Frozen Desire: An Inquiry into the Meaning of Money
"Go on, kill money! Yes, kill the damn thing..."
SLOW TO START and rambling throughout, this wonderful book – packed with heart-stopping insights – shows how money elbowed its way from a mere tool to ruling the world.
In Frozen Desire, James Buchan (also a prize-winning novelist) tracks the progress of money through art, literature, war, religion, sex and democracy. The Christian Gospels, for instance, "glitter with money" he notes, even as Jesus himself stands there penniless.

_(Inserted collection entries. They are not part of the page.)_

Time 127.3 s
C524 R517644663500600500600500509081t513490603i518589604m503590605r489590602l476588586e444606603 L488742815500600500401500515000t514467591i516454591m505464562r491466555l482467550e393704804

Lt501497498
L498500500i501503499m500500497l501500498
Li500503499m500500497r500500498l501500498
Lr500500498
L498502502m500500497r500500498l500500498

Twelve hundred years later, the medieval Venetians proved that Christ's crown was made of gold, rather than thorns, by hocking it to raise a mortgage of cash; and so "a whole doctrine begins to turn to powder."
Across the Atlantic in what would become Latin America, gold and silver were just decoration until Columbus arrived. Don Quixote – that hopeless, laughable hero of Cervantes' 16th century novel – rides into combat for romance against money. The mother of Karl Marx, that hopeless Victorian romantic, sighed how "It's a pity Karl didn't make some capital, instead of just writing about it."
More philosophy than economics, less education than poetry, Frozen Desire has been called "one man's obsession with everybody else's obsession with money" – and the ticks and twitches of too much research, too many lost hours amongst the library stacks, show on almost every page.
Unsure why it started, the book upends itself by closing with precisely that hopeless, romantic idealism that, for better or worse, has been repeatedly beaten (as Buchan himself proves), calling for "values that cannot fit on the money scale". In between, however, this meditation on money stands out as fantastic reading whether you've got "enough" cash or not.